Currency movements affect the prices of oil and gas stocks as much as commodity prices. And I think there is an increasing likelihood a mix of slightly rising oil prices and a steady to lower Canadian dollar could result in a big jump in Canadian oil stocks in March and April.

Regular readers know we have not been bullish on energy stocks, especially natural gas.  But we believe oil stocks could have a tradable jump up for a couple reasons:

  1. The big oil ETF in the US is symbol USO and it’s cleaning up its act. We wrote an article in early February that outlined how the large size of this very popular investment vehicle has forced oil prices lower every month.  This has been by far this website’s most read story. Essentially, they have to roll over their oil contracts each month so they don’t end up taking physical delivery of the commodity itself.  For several days this skews the market; the oil market isn’t real for awhile, and investors hate that.  Bowing to public pressure, USO will now roll over their contracts over a longer number of days, hoping to not influence the market.
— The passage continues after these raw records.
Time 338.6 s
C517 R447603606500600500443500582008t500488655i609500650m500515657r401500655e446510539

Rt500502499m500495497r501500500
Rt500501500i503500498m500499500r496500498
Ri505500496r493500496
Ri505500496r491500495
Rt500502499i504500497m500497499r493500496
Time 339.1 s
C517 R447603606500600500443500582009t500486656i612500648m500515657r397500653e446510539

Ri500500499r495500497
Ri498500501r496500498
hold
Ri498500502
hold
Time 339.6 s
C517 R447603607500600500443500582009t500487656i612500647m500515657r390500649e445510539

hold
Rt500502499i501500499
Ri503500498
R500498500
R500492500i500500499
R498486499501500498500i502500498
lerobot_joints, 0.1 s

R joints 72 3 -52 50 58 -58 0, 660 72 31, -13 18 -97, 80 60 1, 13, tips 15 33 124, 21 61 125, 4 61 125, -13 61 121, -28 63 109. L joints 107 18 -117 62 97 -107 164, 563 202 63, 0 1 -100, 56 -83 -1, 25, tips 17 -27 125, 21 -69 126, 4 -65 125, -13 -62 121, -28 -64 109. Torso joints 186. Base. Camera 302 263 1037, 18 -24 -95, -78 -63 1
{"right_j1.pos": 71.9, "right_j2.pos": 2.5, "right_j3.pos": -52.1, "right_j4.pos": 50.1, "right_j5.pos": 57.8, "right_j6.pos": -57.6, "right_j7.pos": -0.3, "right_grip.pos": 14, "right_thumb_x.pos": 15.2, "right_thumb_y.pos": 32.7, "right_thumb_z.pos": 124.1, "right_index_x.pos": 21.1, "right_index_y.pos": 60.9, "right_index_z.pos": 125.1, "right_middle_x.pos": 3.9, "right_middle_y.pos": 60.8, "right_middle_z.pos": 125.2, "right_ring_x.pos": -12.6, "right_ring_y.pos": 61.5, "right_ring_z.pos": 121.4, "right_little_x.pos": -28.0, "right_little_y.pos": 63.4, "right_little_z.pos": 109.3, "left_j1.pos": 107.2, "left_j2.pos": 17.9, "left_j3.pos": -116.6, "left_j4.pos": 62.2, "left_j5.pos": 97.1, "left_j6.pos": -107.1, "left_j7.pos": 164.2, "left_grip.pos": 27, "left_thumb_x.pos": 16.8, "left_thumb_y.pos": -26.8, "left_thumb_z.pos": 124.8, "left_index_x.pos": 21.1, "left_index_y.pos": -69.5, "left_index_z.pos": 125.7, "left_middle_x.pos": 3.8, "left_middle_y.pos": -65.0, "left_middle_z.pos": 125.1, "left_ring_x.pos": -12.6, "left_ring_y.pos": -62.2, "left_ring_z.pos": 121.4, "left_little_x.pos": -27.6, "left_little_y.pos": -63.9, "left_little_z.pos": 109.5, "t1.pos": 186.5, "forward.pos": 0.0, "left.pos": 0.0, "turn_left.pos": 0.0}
If they are successful, we believe investors will cheer this more orderly market and use it as an excuse to move the oil price higher.
  2. There is evidence that the market is looking for any excuse to move the global oil price higher.  People can talk about fundamentals all they want, and over the long term they rule, but over the short term emotions rule and there is a rising bullish sentiment on oil in the markets right now.  The markets took oil to $147/barrel, and then it took oil down to $35/barrel. The market can move oil wherever it wants it to go as traders and the public accentuate the trend.  When we see Canadian oil stocks moving 6-12% on an up day, much more than they should on any new fundamentals, it tells us they are a coiled spring waiting to be let go.
  3. Continued uncertainty in equity markets will keep the US dollar higher for longer than most people believe.  This means a relatively lower Canadian dollar, which means a higher oil price in Canadian dollars. If oil is US$40 per barrel and the Canadian dollar (nickname: the loonie) is at par with the greenback, then oil in Canada is the same price.  But if the US$ rises to $1.25 to the loonie, then Canadian oil prices really are rising to 1.25 x 40=CAD$50/barrel.  That means increased cash flow and stock prices for Canadian producers.

We see this as a likely scenario for the spring of 2009.  We don’t believe the fundamentals of the global economy are going to allow for any sustained rise in the oil price over the next few months. But the stock market does look 6-9 months ahead. And I think we’re about to have another round of hope before another round of gloom in oil.